Leva, que é filho teu
Um dia, Méri chega em casa e a mãe lhe diz:
- Tem um recado pra você ligar na Força e Luz. Deu certo o seu pedido de emprego. Vai lá o mais rápido pra levar documento e fichar. Procura o dr. Telêmaco. E parabéns, mas devia ter me contado...
- Eu nunca pedi nada lá, mãe... Que isso? Não tô entendendo...
- Mas vai lá ver. Esse seu emprego de agora é muito perigoso. As estradas 'tão cada vez mais cheias de carro, de moto e doido no volante. Não esquece: dr. Telêmaco...
Méri foi, era uma surpresa e tanto, a verdade é que não entendia o que estava acontecendo, mas foi. Esquisito, estava bem no seu emprego, não tinha pedido nada, nem por terceiros...

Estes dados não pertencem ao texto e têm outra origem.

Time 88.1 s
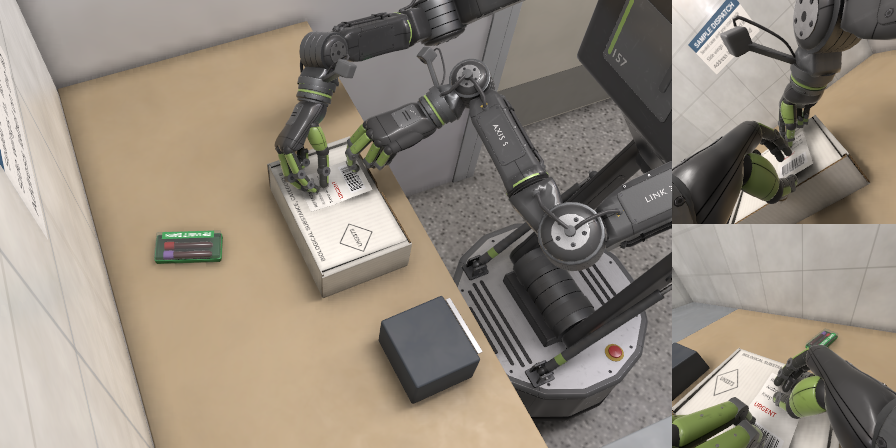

Chegou ao local combinado. Não conhecia. O prédio da Força e Luz era luxuoso. Salas enormes, poltronas amplas e macias, ar condicionado, tudo moderno, silencioso, super eficiente. E meio angustiante.
Dr. Telêmaco demorou para aparecer. Méri suava, apesar do ar condicionado. Ansiedade da brava. Finalmente, o Dr. Telêmaco. Quando começou a falar, parecia um roceiro. Para ser doutor, como o tratavam, não podia falar daquele jeito. Mas isso não era o problema. O buraco era mais embaixo.
Dr. Telêmaco foi logo dizendo, sem vaselina, sem KY:
- Você ficou muitas vezes com uma menina lá da terra do seu pai, olha a foto aqui. A gente sabe tudo, ninguém guarda segredo. Você até teve um filho com ela, não teve?
- Eu? Que isso. Quem teve foi o seu chefe, o do retratão aí atrás.
Telêmaco deu uma risadinha:
- Gostei de você. Vai logo nos finalmente. Então, nada de embromação. O negócio é o seguinte. O chefe não pode assumir esse filho. É casado, homem público, isso ia atrapalhar a carreira política dele, ele quer ser presidente. Você sabe como é o povo, né? A gente te propõe o seguinte: você registra o menino. Você vai receber uma grana preta.
- Mas eu sou um motorista, vivo devendo, todo mundo sabe que vivo quebrado, como é que vou explicar isso?
- A gente já simulou um prêmio de loteria. Isso resolve a questão da origem do dinheirão. Tá nos trinques?
- Vou pensar. Me dá um prazo.
- Hoje é quarta, até sábado tá bom?
Méri sai apavorado da Força e Luz, liga pra um parente que já trabalhou com os peixes graúdos. Pede orientação. O parente aconselha a não fazer trato nenhum com eles. Vão enganá-lo com certeza, assim que ele reconhecer o menino.
Méri volta a falar com o dr. Telêmaco, diz que não vai aceitar. E pergunta, na lata. Como da outra vez:
- Será que vocês vão fazer alguma coisa comigo?
- Não, tem mais três na lista pra tentar negociar. Todos tiveram um caso com ela.
- Posso ir tranquilo, então?
- Pode.
E nada mais aconteceu. Nem mataram Méri nem a mãe da criança. Bem ou mal, está tudo bem.